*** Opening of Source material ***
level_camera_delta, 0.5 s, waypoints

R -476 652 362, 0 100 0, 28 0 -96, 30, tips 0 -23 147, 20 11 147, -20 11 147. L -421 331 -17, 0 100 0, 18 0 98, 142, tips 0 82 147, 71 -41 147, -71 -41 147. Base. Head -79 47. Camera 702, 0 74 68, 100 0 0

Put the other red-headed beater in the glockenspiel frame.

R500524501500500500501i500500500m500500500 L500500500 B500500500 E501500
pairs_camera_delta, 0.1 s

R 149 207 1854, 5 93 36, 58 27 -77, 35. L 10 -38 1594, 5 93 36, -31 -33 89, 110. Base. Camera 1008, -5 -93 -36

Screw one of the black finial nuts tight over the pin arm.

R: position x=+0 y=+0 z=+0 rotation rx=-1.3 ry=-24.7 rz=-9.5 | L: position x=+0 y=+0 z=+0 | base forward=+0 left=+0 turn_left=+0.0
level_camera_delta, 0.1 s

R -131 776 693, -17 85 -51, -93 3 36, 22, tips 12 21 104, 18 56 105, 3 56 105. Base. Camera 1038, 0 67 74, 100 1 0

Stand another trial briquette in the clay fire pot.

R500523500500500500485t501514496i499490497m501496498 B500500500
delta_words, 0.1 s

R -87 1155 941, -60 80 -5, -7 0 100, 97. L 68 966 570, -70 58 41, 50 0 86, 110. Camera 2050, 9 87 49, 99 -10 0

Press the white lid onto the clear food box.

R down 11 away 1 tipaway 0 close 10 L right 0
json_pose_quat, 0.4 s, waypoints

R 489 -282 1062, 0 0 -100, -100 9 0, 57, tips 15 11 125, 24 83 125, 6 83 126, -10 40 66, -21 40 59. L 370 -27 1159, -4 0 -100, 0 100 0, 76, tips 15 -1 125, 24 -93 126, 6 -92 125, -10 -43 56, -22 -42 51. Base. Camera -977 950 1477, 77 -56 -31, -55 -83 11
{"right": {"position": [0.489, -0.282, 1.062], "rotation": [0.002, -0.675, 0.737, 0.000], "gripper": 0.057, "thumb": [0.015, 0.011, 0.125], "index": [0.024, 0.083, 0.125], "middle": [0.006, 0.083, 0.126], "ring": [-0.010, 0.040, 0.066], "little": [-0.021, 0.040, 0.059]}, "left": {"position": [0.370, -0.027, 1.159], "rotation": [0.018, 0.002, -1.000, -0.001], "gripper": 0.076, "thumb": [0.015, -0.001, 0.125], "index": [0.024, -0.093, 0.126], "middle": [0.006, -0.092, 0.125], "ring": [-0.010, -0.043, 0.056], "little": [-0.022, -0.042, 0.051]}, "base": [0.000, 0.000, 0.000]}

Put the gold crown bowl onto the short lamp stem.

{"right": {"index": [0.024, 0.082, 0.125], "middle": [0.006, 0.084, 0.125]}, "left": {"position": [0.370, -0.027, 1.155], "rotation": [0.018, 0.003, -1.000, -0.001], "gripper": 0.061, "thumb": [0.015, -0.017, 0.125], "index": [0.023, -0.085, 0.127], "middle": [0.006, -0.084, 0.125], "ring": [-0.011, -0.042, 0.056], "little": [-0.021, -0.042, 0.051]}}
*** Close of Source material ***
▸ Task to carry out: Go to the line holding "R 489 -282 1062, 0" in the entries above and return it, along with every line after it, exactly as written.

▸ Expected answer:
R 489 -282 1062, 0 0 -100, -100 9 0, 57, tips 15 11 125, 24 83 125, 6 83 126, -10 40 66, -21 40 59. L 370 -27 1159, -4 0 -100, 0 100 0, 76, tips 15 -1 125, 24 -93 126, 6 -92 125, -10 -43 56, -22 -42 51. Base. Camera -977 950 1477, 77 -56 -31, -55 -83 11
{"right": {"position": [0.489, -0.282, 1.062], "rotation": [0.002, -0.675, 0.737, 0.000], "gripper": 0.057, "thumb": [0.015, 0.011, 0.125], "index": [0.024, 0.083, 0.125], "middle": [0.006, 0.083, 0.126], "ring": [-0.010, 0.040, 0.066], "little": [-0.021, 0.040, 0.059]}, "left": {"position": [0.370, -0.027, 1.159], "rotation": [0.018, 0.002, -1.000, -0.001], "gripper": 0.076, "thumb": [0.015, -0.001, 0.125], "index": [0.024, -0.093, 0.126], "middle": [0.006, -0.092, 0.125], "ring": [-0.010, -0.043, 0.056], "little": [-0.022, -0.042, 0.051]}, "base": [0.000, 0.000, 0.000]}

Put the gold crown bowl onto the short lamp stem.

{"right": {"index": [0.024, 0.082, 0.125], "middle": [0.006, 0.084, 0.125]}, "left": {"position": [0.370, -0.027, 1.155], "rotation": [0.018, 0.003, -1.000, -0.001], "gripper": 0.061, "thumb": [0.015, -0.017, 0.125], "index": [0.023, -0.085, 0.127], "middle": [0.006, -0.084, 0.125], "ring": [-0.011, -0.042, 0.056], "little": [-0.021, -0.042, 0.051]}}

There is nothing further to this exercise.